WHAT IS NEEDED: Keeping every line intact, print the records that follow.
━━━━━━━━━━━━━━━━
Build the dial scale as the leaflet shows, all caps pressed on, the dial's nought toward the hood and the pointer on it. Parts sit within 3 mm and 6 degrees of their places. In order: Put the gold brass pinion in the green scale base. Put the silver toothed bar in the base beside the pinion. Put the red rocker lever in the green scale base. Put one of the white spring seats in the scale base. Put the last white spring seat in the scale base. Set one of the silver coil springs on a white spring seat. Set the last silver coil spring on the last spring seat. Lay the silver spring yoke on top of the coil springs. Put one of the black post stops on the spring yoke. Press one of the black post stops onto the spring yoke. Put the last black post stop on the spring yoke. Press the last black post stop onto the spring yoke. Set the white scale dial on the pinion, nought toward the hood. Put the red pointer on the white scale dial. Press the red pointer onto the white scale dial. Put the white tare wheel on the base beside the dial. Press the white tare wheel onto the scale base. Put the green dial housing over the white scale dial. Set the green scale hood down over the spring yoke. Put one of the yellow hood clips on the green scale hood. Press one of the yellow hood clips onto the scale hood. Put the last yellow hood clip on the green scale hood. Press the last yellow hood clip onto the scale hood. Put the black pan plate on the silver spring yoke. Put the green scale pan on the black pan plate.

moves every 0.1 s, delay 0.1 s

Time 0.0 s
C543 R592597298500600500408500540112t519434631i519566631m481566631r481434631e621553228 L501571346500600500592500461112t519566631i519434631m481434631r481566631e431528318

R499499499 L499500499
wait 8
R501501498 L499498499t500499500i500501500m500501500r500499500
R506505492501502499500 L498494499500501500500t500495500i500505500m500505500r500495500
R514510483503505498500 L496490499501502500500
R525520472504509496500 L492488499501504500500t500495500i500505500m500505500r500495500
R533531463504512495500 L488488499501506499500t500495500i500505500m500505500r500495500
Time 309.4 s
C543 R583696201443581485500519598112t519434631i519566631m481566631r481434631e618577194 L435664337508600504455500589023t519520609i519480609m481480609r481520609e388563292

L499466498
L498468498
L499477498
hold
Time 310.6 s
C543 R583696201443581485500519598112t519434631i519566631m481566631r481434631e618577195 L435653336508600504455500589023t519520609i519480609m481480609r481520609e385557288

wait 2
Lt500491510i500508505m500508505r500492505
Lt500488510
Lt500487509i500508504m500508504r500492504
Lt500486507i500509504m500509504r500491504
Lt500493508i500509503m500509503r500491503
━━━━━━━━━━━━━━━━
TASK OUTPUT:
Build the dial scale as the leaflet shows, all caps pressed on, the dial's nought toward the hood and the pointer on it. Parts sit within 3 mm and 6 degrees of their places. In order: Put the gold brass pinion in the green scale base. Put the silver toothed bar in the base beside the pinion. Put the red rocker lever in the green scale base. Put one of the white spring seats in the scale base. Put the last white spring seat in the scale base. Set one of the silver coil springs on a white spring seat. Set the last silver coil spring on the last spring seat. Lay the silver spring yoke on top of the coil springs. Put one of the black post stops on the spring yoke. Press one of the black post stops onto the spring yoke. Put the last black post stop on the spring yoke. Press the last black post stop onto the spring yoke. Set the white scale dial on the pinion, nought toward the hood. Put the red pointer on the white scale dial. Press the red pointer onto the white scale dial. Put the white tare wheel on the base beside the dial. Press the white tare wheel onto the scale base. Put the green dial housing over the white scale dial. Set the green scale hood down over the spring yoke. Put one of the yellow hood clips on the green scale hood. Press one of the yellow hood clips onto the scale hood. Put the last yellow hood clip on the green scale hood. Press the last yellow hood clip onto the scale hood. Put the black pan plate on the silver spring yoke. Put the green scale pan on the black pan plate.

moves every 0.1 s, delay 0.1 s

Time 0.0 s
C543 R592597298500600500408500540112t519434631i519566631m481566631r481434631e621553228 L501571346500600500592500461112t519566631i519434631m481434631r481566631e431528318

R499499499 L499500499
wait 8
R501501498 L499498499t500499500i500501500m500501500r500499500
R506505492501502499500 L498494499500501500500t500495500i500505500m500505500r500495500
R514510483503505498500 L496490499501502500500
R525520472504509496500 L492488499501504500500t500495500i500505500m500505500r500495500
R533531463504512495500 L488488499501506499500t500495500i500505500m500505500r500495500
Time 309.4 s
C543 R583696201443581485500519598112t519434631i519566631m481566631r481434631e618577194 L435664337508600504455500589023t519520609i519480609m481480609r481520609e388563292

L499466498
L498468498
L499477498
hold
Time 310.6 s
C543 R583696201443581485500519598112t519434631i519566631m481566631r481434631e618577195 L435653336508600504455500589023t519520609i519480609m481480609r481520609e385557288

wait 2
Lt500491510i500508505m500508505r500492505
Lt500488510
Lt500487509i500508504m500508504r500492504
Lt500486507i500509504m500509504r500491504
Lt500493508i500509503m500509503r500491503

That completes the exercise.